Судя по шутливому, передразнивающему тону Майка, которым он отвечает, мисс Кемп ничего не сказала ему про плакат на моем шкафу в раздевалке. Должно быть, хочет разобраться сама. Навести порядок «без шумихи».

Я нащупываю сквозь блузку шрамы у себя на ребрах. Знакомый узор, спрятанный от посторонних глаз. Язык, который понимаю только я. Шифр, карта. Памятка, написанная азбукой Брайля на моей коже. Где я была в тот момент, что происходило. Ты терпеть не могла, когда я резала себя, это мерзкая, отвратительная привычка, говорила ты, но, как я ни старалась, у меня не вышло отучиться от нее.

Шаги сверху возвращают меня в настоящее, я опускаю руку.

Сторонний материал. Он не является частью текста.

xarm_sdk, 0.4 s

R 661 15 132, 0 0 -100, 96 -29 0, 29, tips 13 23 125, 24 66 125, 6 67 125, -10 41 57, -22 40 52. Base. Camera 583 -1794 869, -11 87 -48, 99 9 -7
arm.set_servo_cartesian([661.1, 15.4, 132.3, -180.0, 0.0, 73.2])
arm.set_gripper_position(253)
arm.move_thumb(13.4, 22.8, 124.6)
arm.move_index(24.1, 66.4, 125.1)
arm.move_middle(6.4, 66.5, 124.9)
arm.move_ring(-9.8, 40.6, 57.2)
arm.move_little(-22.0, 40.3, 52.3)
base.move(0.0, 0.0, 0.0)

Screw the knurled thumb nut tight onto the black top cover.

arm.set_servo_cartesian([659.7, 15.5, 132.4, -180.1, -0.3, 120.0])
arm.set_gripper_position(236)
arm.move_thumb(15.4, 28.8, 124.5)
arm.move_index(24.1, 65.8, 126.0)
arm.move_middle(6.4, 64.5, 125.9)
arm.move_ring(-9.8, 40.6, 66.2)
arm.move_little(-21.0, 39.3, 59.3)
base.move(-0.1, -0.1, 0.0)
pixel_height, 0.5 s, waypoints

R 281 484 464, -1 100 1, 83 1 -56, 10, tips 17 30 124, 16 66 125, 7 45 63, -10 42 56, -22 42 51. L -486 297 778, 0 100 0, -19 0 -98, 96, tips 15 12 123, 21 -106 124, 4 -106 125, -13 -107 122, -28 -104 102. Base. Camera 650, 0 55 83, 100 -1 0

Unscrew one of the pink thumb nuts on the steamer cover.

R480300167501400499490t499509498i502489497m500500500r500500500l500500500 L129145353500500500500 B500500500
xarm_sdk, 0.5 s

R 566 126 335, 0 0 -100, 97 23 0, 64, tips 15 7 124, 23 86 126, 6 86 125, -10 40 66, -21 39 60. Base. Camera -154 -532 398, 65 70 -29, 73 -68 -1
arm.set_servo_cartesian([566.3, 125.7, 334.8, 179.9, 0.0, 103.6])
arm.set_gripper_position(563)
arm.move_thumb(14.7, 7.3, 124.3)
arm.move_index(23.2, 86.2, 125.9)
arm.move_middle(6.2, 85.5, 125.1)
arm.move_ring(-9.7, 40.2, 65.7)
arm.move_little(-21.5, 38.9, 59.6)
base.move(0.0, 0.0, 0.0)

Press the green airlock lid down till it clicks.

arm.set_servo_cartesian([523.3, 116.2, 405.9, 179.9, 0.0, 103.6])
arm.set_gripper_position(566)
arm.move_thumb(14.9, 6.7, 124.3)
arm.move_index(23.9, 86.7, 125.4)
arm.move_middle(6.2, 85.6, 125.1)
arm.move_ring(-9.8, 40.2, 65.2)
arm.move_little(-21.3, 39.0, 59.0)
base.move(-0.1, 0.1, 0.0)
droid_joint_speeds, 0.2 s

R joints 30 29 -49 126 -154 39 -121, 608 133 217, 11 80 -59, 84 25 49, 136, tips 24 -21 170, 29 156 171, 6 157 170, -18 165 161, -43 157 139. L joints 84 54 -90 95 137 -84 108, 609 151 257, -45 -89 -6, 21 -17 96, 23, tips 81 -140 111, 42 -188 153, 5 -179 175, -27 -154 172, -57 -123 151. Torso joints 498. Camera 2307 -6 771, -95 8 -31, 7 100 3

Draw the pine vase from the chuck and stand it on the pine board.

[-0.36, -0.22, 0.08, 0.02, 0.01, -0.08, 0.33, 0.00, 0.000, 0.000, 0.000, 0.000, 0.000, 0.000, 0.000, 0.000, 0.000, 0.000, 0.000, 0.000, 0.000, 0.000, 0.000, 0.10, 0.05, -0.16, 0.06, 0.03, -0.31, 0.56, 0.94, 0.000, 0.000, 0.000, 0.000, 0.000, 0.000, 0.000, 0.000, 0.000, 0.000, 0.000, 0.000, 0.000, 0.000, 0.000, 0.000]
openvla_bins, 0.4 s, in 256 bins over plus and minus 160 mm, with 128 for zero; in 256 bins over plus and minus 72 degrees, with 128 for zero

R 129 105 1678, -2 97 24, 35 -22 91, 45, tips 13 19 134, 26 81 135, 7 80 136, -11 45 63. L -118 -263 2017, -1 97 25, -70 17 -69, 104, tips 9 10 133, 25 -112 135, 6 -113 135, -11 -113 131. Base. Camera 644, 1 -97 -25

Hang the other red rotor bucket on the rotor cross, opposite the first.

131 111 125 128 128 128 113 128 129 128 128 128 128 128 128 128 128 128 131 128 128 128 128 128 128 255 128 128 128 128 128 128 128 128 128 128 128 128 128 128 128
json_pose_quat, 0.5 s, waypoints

Выше этажом Саския выходит на лестницу и начинает спускаться ко мне.

– Доброе утро, все в порядке?

В ее голосе напряжение, отчаянное желание, чтобы в нее поверили, надежда, что со мной у нее получится лучше, чем с Фиби. Я киваю. Сдержанно. Реальность такова, что люди в большинстве своем не смогут принять правду, правду обо мне. Шлепанье лап по мрамору. Рози. Она делает несколько кругов, валится на пол: бревнышко золотистое, как сентябрьское солнце. Смотрю, как она дышит. Ее лысоватый живот опускается и подымается. Вспоминаю свою собаку, джек-рассел-терьера Патрона, которого мы взяли из приюта для потеряшек, еще одна попытка выглядеть нормальными, как все, а заодно избавиться от крыс, которые водились в нашем старом доме. Он быстро распугал всех, ты называла его хорошим мальчиком, пока он не начал проявлять интерес к подвалу. Скребся и принюхивался под дверью. Инстинкт подсказывал ему, что там находится.

Он мог учуять.

Ты утопила его в ведре, когда я была в школе. Тело лежало окоченелое, с шерсти стекала вода. Я завернула его в одеяло из его корзины и похоронила в саду. Я не смогла отнести его в подвал. Только не туда.

Меньше чем через неделю крысы вернулись.

Саския улыбается, говорит:

– Я знаю, сегодня важный день. Тебе нужно как следует позавтракать.

Иду на кухню вслед за ней и запахом ее дорогого масла для тела.

Радио включено, передают новости.

Говорят про тебя.

Ты звезда, гвоздь программы, как это ни дико. Этот оттенок едва заметен, но я улавливаю его в интонации диктора, когда он перечисляет пункты обвинения, предъявленного тебе. Саския с Майком переглядываются друг с другом. Фиби ничего не знает, но тоже слушает, рука с бутербродом повисла возле рта.